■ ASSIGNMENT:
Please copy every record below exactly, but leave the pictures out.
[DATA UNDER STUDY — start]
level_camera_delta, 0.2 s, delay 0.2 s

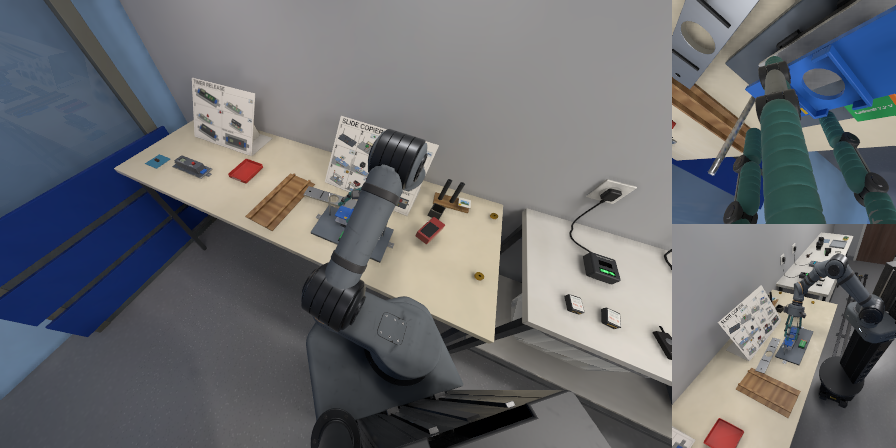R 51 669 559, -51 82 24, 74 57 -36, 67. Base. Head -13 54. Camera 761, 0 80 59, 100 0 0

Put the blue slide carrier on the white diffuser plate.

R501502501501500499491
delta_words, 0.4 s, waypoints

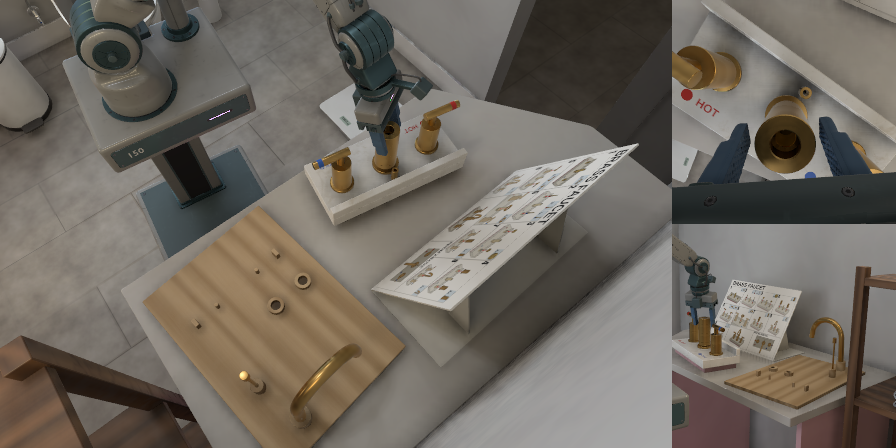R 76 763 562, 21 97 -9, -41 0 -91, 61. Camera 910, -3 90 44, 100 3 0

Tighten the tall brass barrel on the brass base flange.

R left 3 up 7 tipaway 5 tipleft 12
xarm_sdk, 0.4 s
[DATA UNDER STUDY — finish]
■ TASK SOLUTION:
level_camera_delta, 0.2 s, delay 0.2 s

R 51 669 559, -51 82 24, 74 57 -36, 67. Base. Head -13 54. Camera 761, 0 80 59, 100 0 0

Put the blue slide carrier on the white diffuser plate.

R501502501501500499491
delta_words, 0.4 s, waypoints

R 76 763 562, 21 97 -9, -41 0 -91, 61. Camera 910, -3 90 44, 100 3 0

Tighten the tall brass barrel on the brass base flange.

R left 3 up 7 tipaway 5 tipleft 12
xarm_sdk, 0.4 s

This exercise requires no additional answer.